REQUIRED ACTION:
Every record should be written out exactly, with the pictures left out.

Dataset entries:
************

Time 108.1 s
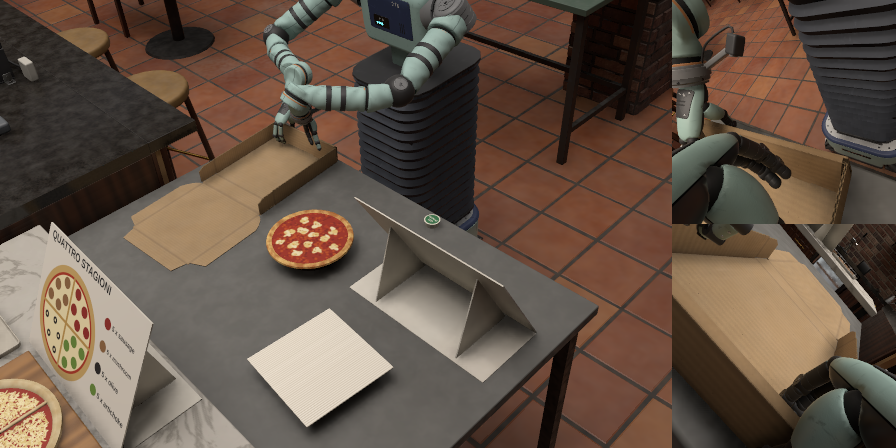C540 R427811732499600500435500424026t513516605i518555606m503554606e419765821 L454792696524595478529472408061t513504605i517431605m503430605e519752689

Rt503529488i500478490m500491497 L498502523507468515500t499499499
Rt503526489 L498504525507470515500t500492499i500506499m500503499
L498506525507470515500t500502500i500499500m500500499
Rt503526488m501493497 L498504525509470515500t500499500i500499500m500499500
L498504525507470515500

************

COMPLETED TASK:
Time 108.1 s
C540 R427811732499600500435500424026t513516605i518555606m503554606e419765821 L454792696524595478529472408061t513504605i517431605m503430605e519752689

Rt503529488i500478490m500491497 L498502523507468515500t499499499
Rt503526489 L498504525507470515500t500492499i500506499m500503499
L498506525507470515500t500502500i500499500m500500499
Rt503526488m501493497 L498504525509470515500t500499500i500499500m500499500
L498504525507470515500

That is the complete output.